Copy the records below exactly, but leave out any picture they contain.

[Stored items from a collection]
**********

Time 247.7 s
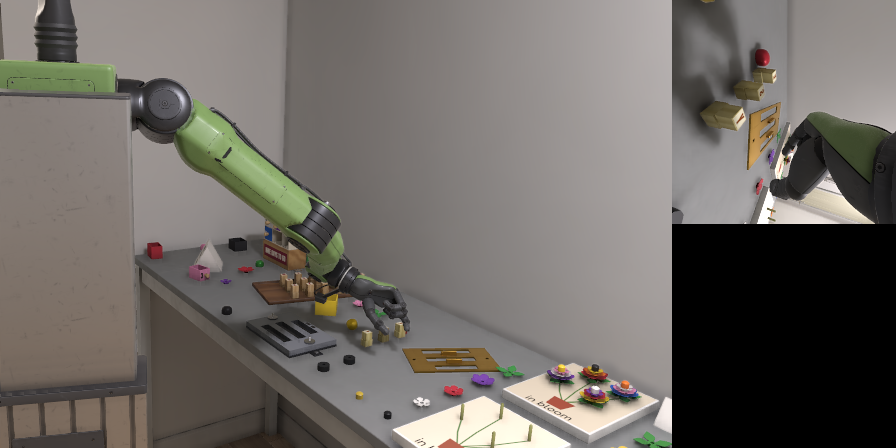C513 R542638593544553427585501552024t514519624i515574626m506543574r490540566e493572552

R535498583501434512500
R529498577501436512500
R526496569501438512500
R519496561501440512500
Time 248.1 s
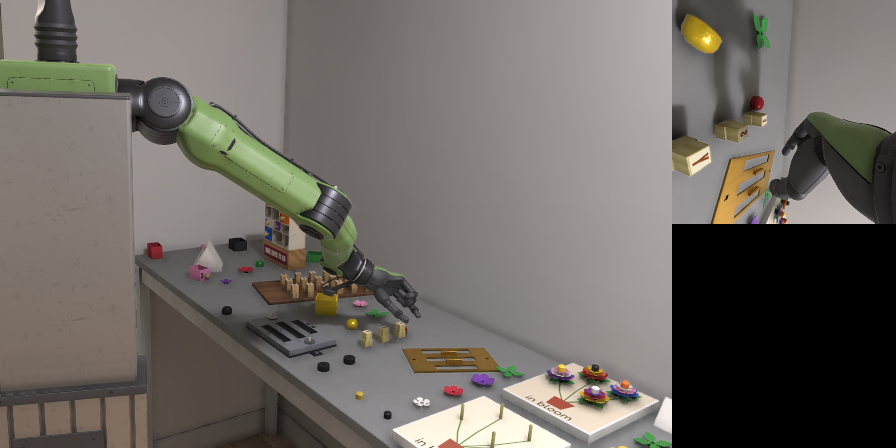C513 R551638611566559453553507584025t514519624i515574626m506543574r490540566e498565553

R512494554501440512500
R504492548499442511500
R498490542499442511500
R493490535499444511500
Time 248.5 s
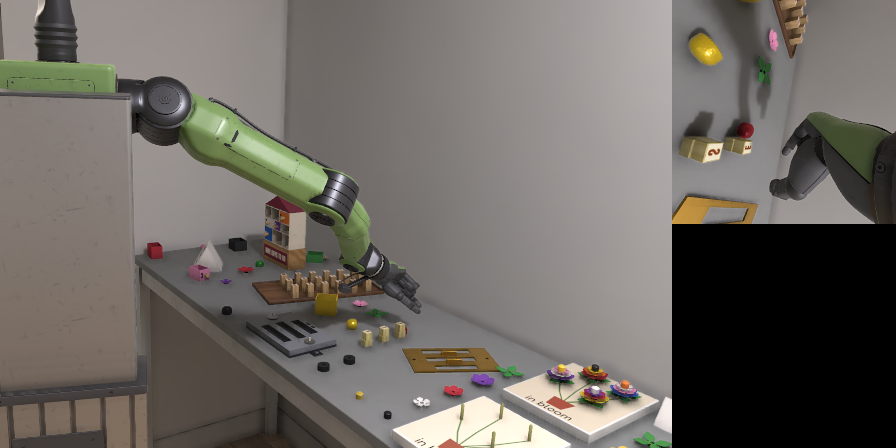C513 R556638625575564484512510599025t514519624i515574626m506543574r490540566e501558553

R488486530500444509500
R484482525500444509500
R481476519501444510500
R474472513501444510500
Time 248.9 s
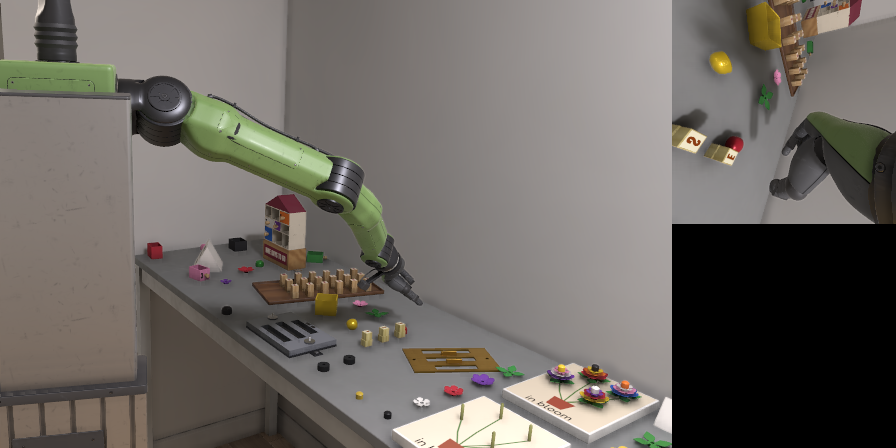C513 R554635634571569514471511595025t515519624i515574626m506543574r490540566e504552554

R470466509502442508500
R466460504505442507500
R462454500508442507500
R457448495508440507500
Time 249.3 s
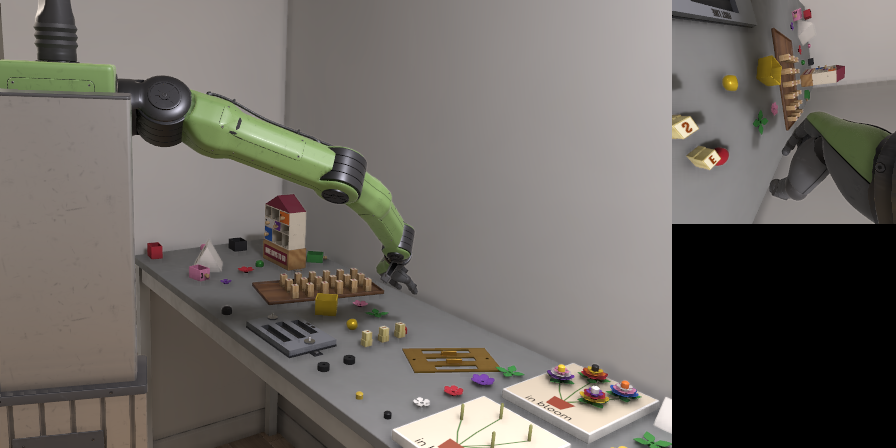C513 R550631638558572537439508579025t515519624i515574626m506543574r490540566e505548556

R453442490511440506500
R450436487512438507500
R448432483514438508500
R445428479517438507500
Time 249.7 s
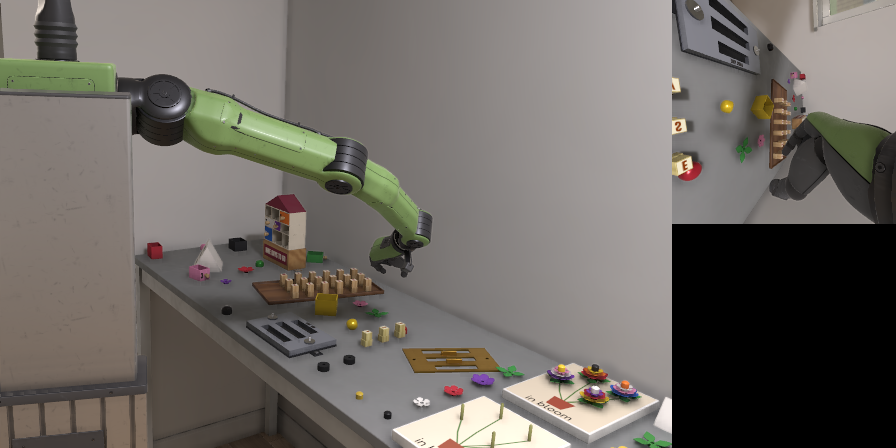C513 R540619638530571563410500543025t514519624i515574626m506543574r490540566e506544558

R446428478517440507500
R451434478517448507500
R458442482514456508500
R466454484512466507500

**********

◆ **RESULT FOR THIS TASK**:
Time 247.7 s
C513 R542638593544553427585501552024t514519624i515574626m506543574r490540566e493572552

R535498583501434512500
R529498577501436512500
R526496569501438512500
R519496561501440512500
Time 248.1 s
C513 R551638611566559453553507584025t514519624i515574626m506543574r490540566e498565553

R512494554501440512500
R504492548499442511500
R498490542499442511500
R493490535499444511500
Time 248.5 s
C513 R556638625575564484512510599025t514519624i515574626m506543574r490540566e501558553

R488486530500444509500
R484482525500444509500
R481476519501444510500
R474472513501444510500
Time 248.9 s
C513 R554635634571569514471511595025t515519624i515574626m506543574r490540566e504552554

R470466509502442508500
R466460504505442507500
R462454500508442507500
R457448495508440507500
Time 249.3 s
C513 R550631638558572537439508579025t515519624i515574626m506543574r490540566e505548556

R453442490511440506500
R450436487512438507500
R448432483514438508500
R445428479517438507500
Time 249.7 s
C513 R540619638530571563410500543025t514519624i515574626m506543574r490540566e506544558

R446428478517440507500
R451434478517448507500
R458442482514456508500
R466454484512466507500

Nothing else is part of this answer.